The beauty of Boston was that it never changed. The problem with Boston was that it never changed, even when the world around it did.

“We’ve been accused of being dinosaurs, of living in another age,’’ Will Cloney, the Boston Athletic Association’s longtime race director, mused in 1980. “I guess we’ll just have to be dinosaurs, then.’’

Only a few years later, the world’s most storied marathon was bordering on Jurassic.

“If they don’t go to prize money, that marathon is going to die,’’ defending champion Greg Meyer predicted before the 1984 edition.

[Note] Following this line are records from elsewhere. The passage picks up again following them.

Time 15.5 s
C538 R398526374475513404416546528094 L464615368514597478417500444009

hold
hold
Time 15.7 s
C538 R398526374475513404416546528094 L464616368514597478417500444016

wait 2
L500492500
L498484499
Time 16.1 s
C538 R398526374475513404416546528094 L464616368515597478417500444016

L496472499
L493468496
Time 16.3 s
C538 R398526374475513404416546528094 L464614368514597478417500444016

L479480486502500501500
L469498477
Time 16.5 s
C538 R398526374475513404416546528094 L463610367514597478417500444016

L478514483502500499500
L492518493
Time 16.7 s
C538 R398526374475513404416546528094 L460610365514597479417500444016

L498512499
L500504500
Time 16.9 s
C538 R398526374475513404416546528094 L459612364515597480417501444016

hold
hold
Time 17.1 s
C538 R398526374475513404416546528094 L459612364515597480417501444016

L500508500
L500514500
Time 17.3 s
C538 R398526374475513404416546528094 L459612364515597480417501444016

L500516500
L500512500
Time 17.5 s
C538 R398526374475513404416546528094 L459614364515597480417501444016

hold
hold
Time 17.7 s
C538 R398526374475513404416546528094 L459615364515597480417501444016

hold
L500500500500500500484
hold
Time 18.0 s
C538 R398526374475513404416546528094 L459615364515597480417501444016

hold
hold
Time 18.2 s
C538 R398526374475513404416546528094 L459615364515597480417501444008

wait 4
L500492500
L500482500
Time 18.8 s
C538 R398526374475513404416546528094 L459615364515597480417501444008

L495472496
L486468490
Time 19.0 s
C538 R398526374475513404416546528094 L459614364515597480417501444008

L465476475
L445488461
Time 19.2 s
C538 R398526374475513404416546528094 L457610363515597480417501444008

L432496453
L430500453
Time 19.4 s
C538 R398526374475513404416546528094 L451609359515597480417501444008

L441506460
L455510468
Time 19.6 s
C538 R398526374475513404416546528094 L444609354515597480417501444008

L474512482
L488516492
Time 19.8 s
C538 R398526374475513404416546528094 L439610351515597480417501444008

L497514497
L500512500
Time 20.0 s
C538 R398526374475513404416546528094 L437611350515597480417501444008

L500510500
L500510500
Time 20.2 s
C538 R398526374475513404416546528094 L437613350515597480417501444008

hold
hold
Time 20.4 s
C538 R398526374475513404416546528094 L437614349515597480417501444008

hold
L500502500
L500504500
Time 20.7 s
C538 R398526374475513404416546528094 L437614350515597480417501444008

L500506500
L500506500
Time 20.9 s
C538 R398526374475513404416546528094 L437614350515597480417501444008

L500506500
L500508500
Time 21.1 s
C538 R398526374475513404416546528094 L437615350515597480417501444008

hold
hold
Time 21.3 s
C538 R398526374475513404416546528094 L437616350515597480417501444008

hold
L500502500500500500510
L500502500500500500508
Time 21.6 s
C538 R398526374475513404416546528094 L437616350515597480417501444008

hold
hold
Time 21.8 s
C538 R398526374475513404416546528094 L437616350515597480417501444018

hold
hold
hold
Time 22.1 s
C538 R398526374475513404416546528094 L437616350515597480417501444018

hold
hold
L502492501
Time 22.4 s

What world-class runner would come to a place that offered no prize money, no appearance money, not even expenses?

“I can’t see going to Boston and wasting my effort there,’’ Ron Tabb, the 1983 runner-up, said when he withdrew before the 1985 event.

That year, Geoff Smith retained his men’s title by more than five minutes despite walking across the finish line. Lisa Larsen-Weidenbach won the women’s race by more than eight minutes. If her shoe company hadn’t offered her a bonus for winning Boston, she almost certainly wouldn’t have come.

“It’s just very difficult to go to a race for a handshake,’’ Larsen-Weidenbach observed.

That was the last time that the hand wasn’t holding a check. When Australia’s Rob de Castella turned up in 1986, he left town with $60,000 of sponsor John Hancock’s money plus a Mercedes-Benz after shattering the course record. Norway’s Ingrid Kristiansen collected $35,000 and a car, and Boston was reborn.

“It was weird to win prize money,’’ recalled Bill Rodgers, who earned nothing for his four previous victories but picked up $12,500 for placing fourth that day. “But it was such an honor to be treated with respect. Now, we were like everyone else in America. We weren’t a niche sport any more.’’

Twenty-five years after the financial services company stepped in to save the race from becoming a holiday sideshow, Hancock has paid out more than $13 million in prize money. The winners of the 114th running a week from tomorrow will collect $150,00 apiece, not counting bonuses, and they’ll also earn points toward the World Marathon Majors crown that brings another $500,000.

Boston has become a thoroughly modern race, organized to accommodate both the elite athletes and the true amateurs who’ve multiplied the field five-fold during the past 25 years.